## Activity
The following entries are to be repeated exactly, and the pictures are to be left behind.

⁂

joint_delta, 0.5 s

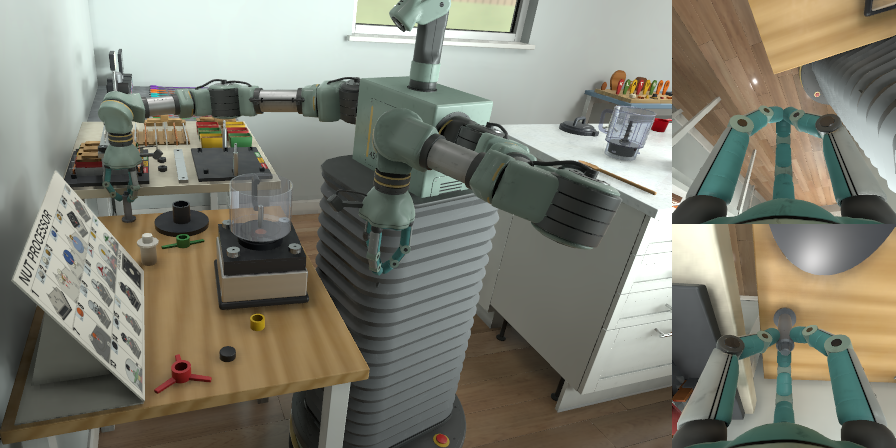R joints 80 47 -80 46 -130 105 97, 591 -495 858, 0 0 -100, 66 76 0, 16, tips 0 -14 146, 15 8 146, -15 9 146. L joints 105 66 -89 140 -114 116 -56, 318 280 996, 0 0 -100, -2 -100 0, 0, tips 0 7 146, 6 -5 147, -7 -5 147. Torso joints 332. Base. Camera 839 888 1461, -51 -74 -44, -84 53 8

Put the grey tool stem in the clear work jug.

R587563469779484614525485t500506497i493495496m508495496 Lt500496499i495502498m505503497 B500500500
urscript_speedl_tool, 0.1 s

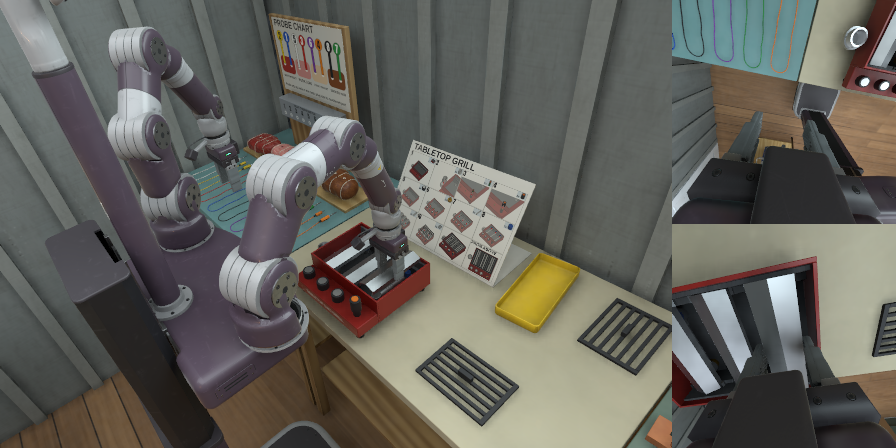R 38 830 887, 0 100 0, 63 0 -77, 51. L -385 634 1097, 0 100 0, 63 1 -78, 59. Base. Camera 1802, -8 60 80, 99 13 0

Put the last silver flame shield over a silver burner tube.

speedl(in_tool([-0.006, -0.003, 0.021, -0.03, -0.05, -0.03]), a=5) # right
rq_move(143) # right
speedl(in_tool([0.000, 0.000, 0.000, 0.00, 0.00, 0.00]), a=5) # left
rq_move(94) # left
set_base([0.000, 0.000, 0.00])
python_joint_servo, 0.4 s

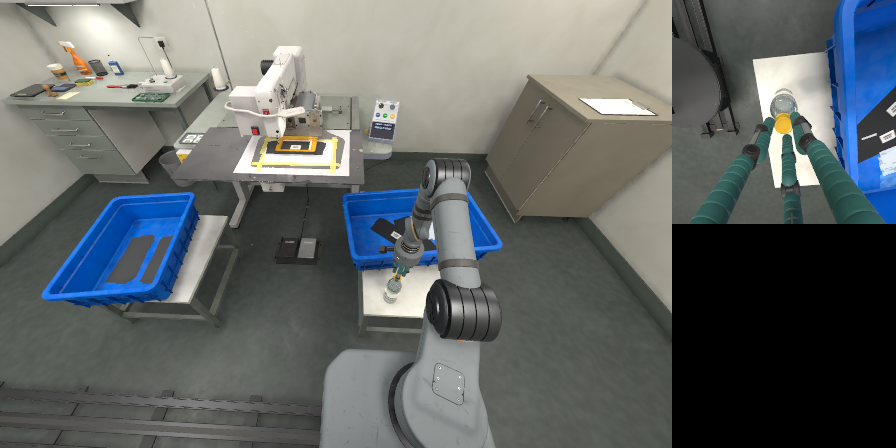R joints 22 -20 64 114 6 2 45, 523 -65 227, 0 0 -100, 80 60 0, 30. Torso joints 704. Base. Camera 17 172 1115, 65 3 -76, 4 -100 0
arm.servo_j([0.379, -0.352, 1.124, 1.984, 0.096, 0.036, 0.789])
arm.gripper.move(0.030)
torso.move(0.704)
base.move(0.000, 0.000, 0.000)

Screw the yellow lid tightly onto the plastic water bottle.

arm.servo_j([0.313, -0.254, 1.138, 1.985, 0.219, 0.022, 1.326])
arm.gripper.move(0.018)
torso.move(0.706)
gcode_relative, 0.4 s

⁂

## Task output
joint_delta, 0.5 s

R joints 80 47 -80 46 -130 105 97, 591 -495 858, 0 0 -100, 66 76 0, 16, tips 0 -14 146, 15 8 146, -15 9 146. L joints 105 66 -89 140 -114 116 -56, 318 280 996, 0 0 -100, -2 -100 0, 0, tips 0 7 146, 6 -5 147, -7 -5 147. Torso joints 332. Base. Camera 839 888 1461, -51 -74 -44, -84 53 8

Put the grey tool stem in the clear work jug.

R587563469779484614525485t500506497i493495496m508495496 Lt500496499i495502498m505503497 B500500500
urscript_speedl_tool, 0.1 s

R 38 830 887, 0 100 0, 63 0 -77, 51. L -385 634 1097, 0 100 0, 63 1 -78, 59. Base. Camera 1802, -8 60 80, 99 13 0

Put the last silver flame shield over a silver burner tube.

speedl(in_tool([-0.006, -0.003, 0.021, -0.03, -0.05, -0.03]), a=5) # right
rq_move(143) # right
speedl(in_tool([0.000, 0.000, 0.000, 0.00, 0.00, 0.00]), a=5) # left
rq_move(94) # left
set_base([0.000, 0.000, 0.00])
python_joint_servo, 0.4 s

R joints 22 -20 64 114 6 2 45, 523 -65 227, 0 0 -100, 80 60 0, 30. Torso joints 704. Base. Camera 17 172 1115, 65 3 -76, 4 -100 0
arm.servo_j([0.379, -0.352, 1.124, 1.984, 0.096, 0.036, 0.789])
arm.gripper.move(0.030)
torso.move(0.704)
base.move(0.000, 0.000, 0.000)

Screw the yellow lid tightly onto the plastic water bottle.

arm.servo_j([0.313, -0.254, 1.138, 1.985, 0.219, 0.022, 1.326])
arm.gripper.move(0.018)
torso.move(0.706)
gcode_relative, 0.4 s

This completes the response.